Monday, December 1, 2008

The Mystery of Time: An Essay Contest

The nature of time is one of the deepest mysteries.  In a new paper, submitted to an essay contest for the Foundational Questions Institute, I offer my own thoughts on this riddle:

The Garden of Forking Paths:  Time as an Expanding Labyrinth

Thursday, July 24, 2008

Einstein's Last Assistant

Dr. Bruria Kaufman, Einstein's last research assistant at the Institute for Advanced Study in Princeton, turns 90 years old this year. She has had an extraordinary career, including collaborations with an amazing number of well-known scientists from various fields.

As a young researcher, she worked with Lars Onsager, a famous statistical physicist and Nobel-Prize-winning chemist, and John von Neumann, the Hungarian mathematician who was one of the great geniuses of the 20th century and helped invent the computer. She then spent time working with Einstein during his final days.

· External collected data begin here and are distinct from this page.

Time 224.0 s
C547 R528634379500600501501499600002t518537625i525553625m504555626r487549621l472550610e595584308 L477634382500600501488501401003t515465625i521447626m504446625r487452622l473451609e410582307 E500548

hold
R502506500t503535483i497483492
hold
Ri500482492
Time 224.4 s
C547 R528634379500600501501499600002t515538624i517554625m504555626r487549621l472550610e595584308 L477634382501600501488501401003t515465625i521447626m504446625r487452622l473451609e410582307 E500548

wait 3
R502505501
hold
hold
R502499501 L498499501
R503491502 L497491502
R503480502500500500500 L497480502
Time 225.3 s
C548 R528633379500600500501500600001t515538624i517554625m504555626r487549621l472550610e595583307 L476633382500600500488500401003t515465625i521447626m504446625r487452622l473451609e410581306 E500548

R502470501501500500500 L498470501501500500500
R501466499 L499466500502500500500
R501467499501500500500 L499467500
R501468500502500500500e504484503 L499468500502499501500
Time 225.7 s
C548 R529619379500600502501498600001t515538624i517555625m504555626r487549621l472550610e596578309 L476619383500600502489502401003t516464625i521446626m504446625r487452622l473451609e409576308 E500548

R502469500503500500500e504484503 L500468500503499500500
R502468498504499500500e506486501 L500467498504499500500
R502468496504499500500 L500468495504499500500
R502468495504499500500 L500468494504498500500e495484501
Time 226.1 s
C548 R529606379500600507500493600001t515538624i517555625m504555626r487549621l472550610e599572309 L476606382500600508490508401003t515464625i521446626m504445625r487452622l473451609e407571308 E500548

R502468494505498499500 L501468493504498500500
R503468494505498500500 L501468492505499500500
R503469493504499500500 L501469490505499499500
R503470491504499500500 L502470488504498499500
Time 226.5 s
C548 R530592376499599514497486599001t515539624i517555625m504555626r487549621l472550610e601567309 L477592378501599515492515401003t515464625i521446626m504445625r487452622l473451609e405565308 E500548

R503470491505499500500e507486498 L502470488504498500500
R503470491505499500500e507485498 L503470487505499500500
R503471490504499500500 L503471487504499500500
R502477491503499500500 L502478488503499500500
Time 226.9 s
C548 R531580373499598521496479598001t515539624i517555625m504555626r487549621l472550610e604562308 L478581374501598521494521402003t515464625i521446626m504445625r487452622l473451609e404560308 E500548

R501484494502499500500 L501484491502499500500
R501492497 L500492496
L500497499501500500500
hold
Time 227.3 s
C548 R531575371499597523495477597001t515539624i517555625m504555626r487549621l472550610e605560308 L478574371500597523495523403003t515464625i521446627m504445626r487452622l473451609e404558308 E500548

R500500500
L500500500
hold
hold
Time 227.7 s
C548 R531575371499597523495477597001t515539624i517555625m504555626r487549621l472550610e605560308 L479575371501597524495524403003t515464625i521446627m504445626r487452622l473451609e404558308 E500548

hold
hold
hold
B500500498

At the age of 27, during the 1955 Jubilee (50th anniversary) of relativity in Bern, she had the sad task of delivering Einstein's final paper on unified field theory. Her brilliant mentor had just passed away.

These varied areas of research are impressive in and of themselves. But then she collaborated with and married Zellig Harris, the founder of structural linguistics who advised Noam Chomsky. So she had yet another career as a prominent linguist.

Harris died in 1992, at the age of 82. In 1996, Kaufman married Nobel laureate physicist Willis Lamb, who was 83 at the time. She had known him from years earlier. Lamb was famous for having discovered the quantum phenomenon known as the Lamb shift, one of the earliest indications of virtual particles in the vacuum. They collaborated, later divorced, and Lamb recently died.

It is hard to think of a living scientist who has had a more diverse career than Dr. Kaufman.

Quantum Musicians

A common metaphor in quantum mechanics relates the standing wave vibrations of electrons in atoms to the harmonics of plucked guitar strings. Apparently that image has resonated with some of the offspring of quantum theorists who have chosen musical careers.

A pioneer of this trend was Olivia Newton-John, the English-born Australian musician who captivated audiences in Grease and Xanadu. Her maternal grandfather was none other than one of the principal founders of quantum mechanics, Goettingen physicist Max Born.

In more recent years, the band Eels has attracted a loyal following. Its founder, (aka "Mr. E") is Mark Everett, son of Hugh Everett, developer of the Many Worlds Interpretation of quantum mechanics. He was recently featured in the BBC documentary "Parallel Lives, Parallel Universes."

Albert Baez, an X-ray pioneer, passed away last year. You can guess who his famous daughter, a prominent folksinger, is.

Then there are Brian May, guitarist and songwriter of the classic rock band Queen, and Brian Cox of the UK Synthpop Band D:ream. They have started a kind of reverse trend. May has become an astrophysicist and chancellor of Liverpool John Moores University and Cox has become a physicist at CERN.

Quantum harmonies are more than just a metaphor these days!

Tuesday, May 13, 2008

The Way of Science in the Labyrinth of Culture

German historian of science Daniela Wuensch has just published a new book: The Way of Science in the Labyrinth of Culture

How can anyone resist a book with such a great title? It looks like an interesting read.
So far it is available only in German, however. So to travel through this labyrinth, those not fluent in that language may need a dictionary in addition to an Ariadne's thread.

Sunday, January 27, 2008

Unifying the Forces of Nature

It has been the physics community's long-standing dream to unify the natural forces into a single comprehensive theory. Two of the pioneers in unified field theory attempts were physicists Oskar Klein and Albert Einstein. In my new history of physics article, I explore connections between their quests for unification in five dimensions.

Here's a link to my recently published article (subscription required to see the full content; alternatively, paper copies available upon request):

Klein, Einstein and Five-Dimensional Unification

A Guide to Understanding the Bomb

A book review I wrote of Doomsday Men by PD Smith has finally made its way into the pages of the Philadelphia Inquirer and also online:

A Guide to Understanding the Bomb

It is a fascinating book about the history and culture of superweapons and I highly recommend it.